A second or two passes and I hear a scream; a scream like the one Mrs. Shoe made in my front lawn. I open my eyes, my head still down on Mom’s still chest. Emily is standing in the doorway, eyes glazed over. Her right arm has a swollen bite mark above the elbow. She holds a kitchen knife in her left hand still frozen from her last defense.

She lets out another scream, dropping her knife as she moves toward Carl and me. I stand up from the bed, but my feet won’t move. My best friend has her arms outstretched toward me, closing in on the ten feet distance.

Suddenly all the noises come rushing to my ears. I hear ATVs racing around outside the bay window, war cries from Tom upstairs, gunshots outside and down the hall. Carl looks to me from his seated position, expecting his sister to kill her friend, I suppose. He is right; it’s my job.

I take the old man’s pistol out of my pants. I aim at Emily, now at the end of Mom’s bed. She stops for an instant, or so I think. She screams, but to me this one sounds less animalistic and more like a sadness as her friend points a pistol at her head.

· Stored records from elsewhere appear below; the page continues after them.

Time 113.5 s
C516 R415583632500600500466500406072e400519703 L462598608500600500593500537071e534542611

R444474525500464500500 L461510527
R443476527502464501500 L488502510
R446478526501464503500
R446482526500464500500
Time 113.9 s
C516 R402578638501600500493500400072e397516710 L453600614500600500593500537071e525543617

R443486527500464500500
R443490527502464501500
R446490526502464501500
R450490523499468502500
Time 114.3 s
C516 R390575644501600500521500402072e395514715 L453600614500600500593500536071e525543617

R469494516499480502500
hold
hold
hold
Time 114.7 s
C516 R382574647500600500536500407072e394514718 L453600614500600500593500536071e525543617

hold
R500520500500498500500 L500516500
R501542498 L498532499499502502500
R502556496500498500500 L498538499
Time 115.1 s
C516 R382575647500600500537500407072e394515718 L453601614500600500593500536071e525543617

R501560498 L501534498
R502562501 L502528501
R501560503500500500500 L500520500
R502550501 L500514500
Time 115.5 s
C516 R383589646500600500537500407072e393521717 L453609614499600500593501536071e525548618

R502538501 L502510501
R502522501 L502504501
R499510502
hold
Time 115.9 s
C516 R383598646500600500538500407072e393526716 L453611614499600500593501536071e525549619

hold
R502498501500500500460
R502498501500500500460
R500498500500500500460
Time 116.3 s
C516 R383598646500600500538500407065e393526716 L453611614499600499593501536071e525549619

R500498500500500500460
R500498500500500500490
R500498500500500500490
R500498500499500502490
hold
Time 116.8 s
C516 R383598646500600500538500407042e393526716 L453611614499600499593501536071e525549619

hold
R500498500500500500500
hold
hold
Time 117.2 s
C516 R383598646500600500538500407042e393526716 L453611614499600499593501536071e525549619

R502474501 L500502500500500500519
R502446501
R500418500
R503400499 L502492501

“Zoe!” Carl screams. Emily looks at him with nothing but hunger in her eyes. I pull the hammer back and fire. She drops a foot away from my brother.

I release the breath I hadn’t realized I was holding. New sobs escape me, louder than before. I fall on my mom and weep, making a tear stain on the blanket. I want the comfort of my mother, something I will never have again.

Carl walks over to me. He stands behind me for a second then puts a hand on my back. Like me and Dad though, he is impatient, after a few seconds he shakes my shoulder, “We have to go, Zoe.”

I turn and look up at him, “Are we just going to leave Mom and Em?”

“I’m sure Dad won’t do that unless we have to. He doesn’t want this house to be their graves as much as the rest of us don’t, but he’ll have to dig more graves if we don’t move out,” he looks at the pistol in my hand and nods.

I wipe my tears on my shoulder and I stand up next to my brother. My mother lay dead to my right, and over the edge of the bed I see the side of my best friend’s head that remains intact, but pale and blood streaked. I look at Carl and he walks over to the couch where he had set his gun and his machete. Together we walk out into the hallway and shut the door behind our mother.